Hyperhidrosis And The Distressing Problem Of Excessive Sweating
Hyperhydrosis is a condition that involves excessive sweating from the underarms, the palms, the soles of the feet or the face and head. Patients frequently complain that the appearance of soaked underarms is a major source of embarrassment. Many patients also lament how sweaty palms also can give the appearance of extreme anxiety. It is not uncommon for patients to complain that their professional and social lives have been disrupted by this condition. The majority of patients have suffered for years prior to seeking help for their condition.
The primary function of sweat secretion is to assist in regulating body temperature. Sweat glands are distributed throughout the body, but are more concentrated in the underarms, palms and soles of the feet. Most cases of hyperhidrosis have no detectable cause and can affect up to 1% of the population. Affected individuals appear to have an elevated baseline level of sweat secretion and an exaggerated response to other normal stimuli.

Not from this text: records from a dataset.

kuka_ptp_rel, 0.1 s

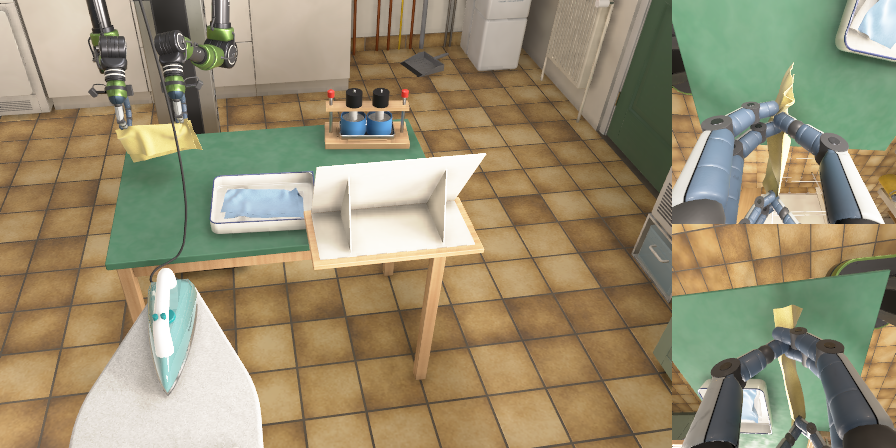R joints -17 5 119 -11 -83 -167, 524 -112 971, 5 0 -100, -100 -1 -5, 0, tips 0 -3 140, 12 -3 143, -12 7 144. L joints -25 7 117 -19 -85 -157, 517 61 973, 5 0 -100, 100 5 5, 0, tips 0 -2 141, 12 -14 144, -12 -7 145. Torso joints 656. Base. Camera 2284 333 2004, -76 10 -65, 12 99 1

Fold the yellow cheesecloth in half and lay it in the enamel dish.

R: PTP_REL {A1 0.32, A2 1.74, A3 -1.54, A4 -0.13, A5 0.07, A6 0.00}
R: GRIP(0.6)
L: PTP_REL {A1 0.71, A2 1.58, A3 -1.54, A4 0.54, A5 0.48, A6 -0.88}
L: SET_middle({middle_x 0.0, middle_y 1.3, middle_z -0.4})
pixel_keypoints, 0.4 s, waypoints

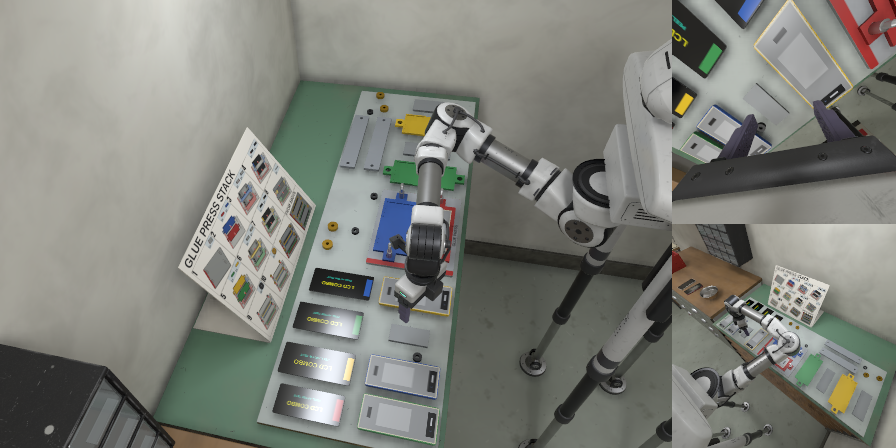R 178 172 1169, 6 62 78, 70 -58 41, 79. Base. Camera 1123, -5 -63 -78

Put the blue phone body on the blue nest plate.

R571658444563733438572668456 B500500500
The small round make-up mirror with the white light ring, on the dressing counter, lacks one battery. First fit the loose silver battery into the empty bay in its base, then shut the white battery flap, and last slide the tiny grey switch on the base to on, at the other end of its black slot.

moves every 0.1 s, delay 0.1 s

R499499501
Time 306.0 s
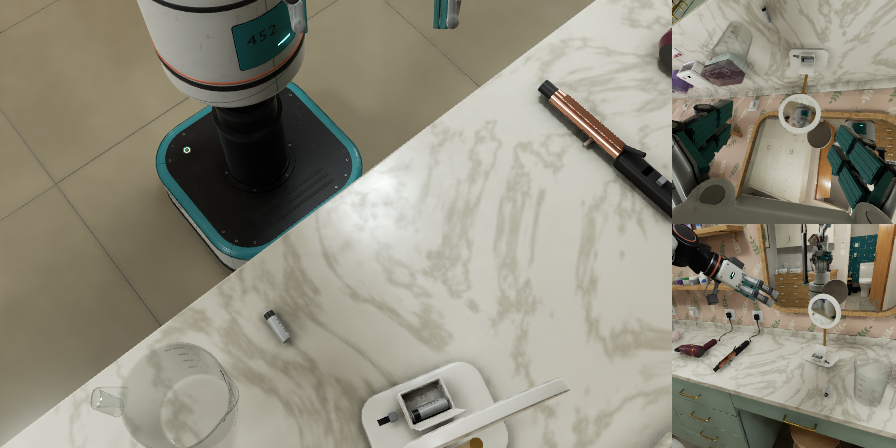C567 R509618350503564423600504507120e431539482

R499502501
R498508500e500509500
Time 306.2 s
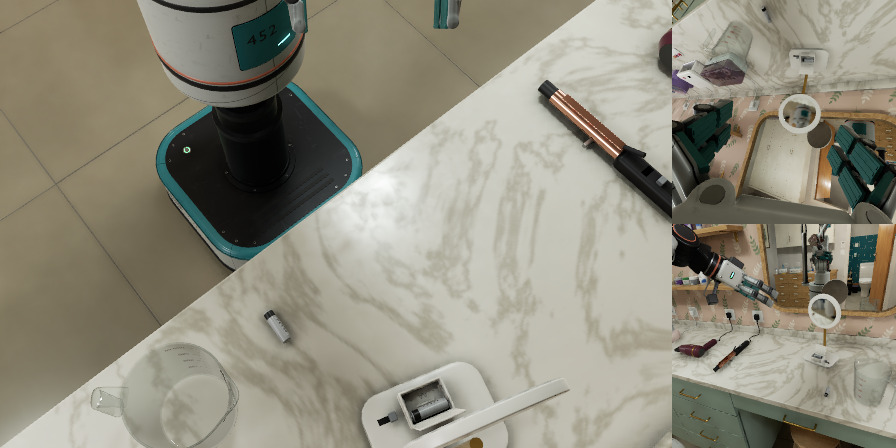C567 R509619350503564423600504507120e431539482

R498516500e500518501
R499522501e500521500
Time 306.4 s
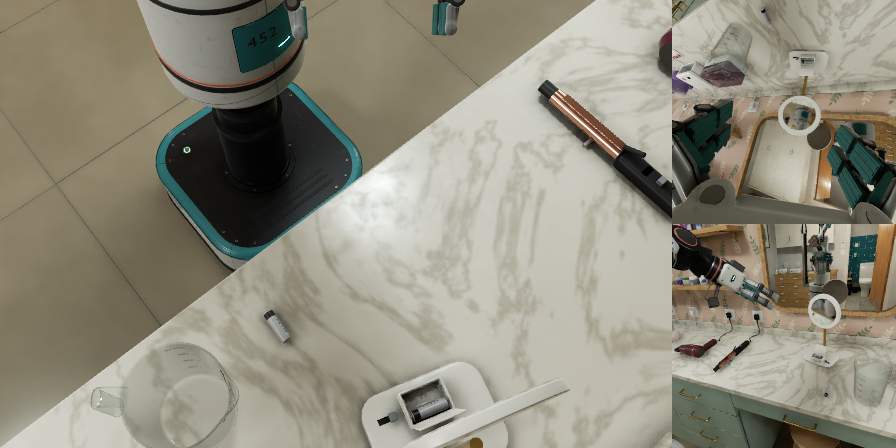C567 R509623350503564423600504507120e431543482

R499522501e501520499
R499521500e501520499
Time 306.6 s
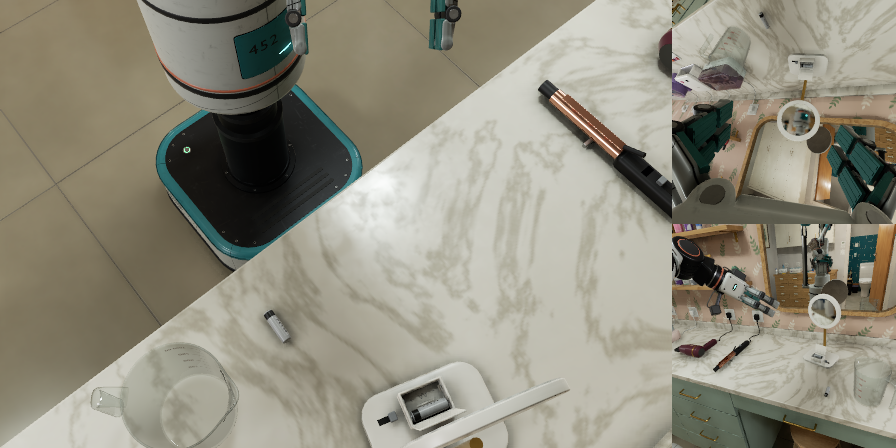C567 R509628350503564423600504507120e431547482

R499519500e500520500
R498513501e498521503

The overall goal of treatment is to reduce the volume of sweat secreted to a level that does not cause anxiety and embarrassment. The ideal treatment should be safe, effective and relatively inexpensive. Conservative treatments include prescription antiperspirants, oral medications, and iontophoresis. Prescription strength antiperspirants are effective for many patients, but drawbacks include the short duration of effect, skin irritation, and some agents can stain the skin. Anticholinergic medications have many side effects including dry mouth, blurred vision, urinary retention, and constipation. Both antianxiety and antidepressant medications have been useful in helping patients deal with hyperhidrosis. However, they are only useful for short periods, can cause dependency, and are associated with lethargy and drowsiness. Iontophoresis uses a battery powered device to provide direct current to the hands and feet while they are submerged in water. The treatments only block secretion temporarily, can be uncomfortable, sometimes cause skin irritation, and require maintenance therapy.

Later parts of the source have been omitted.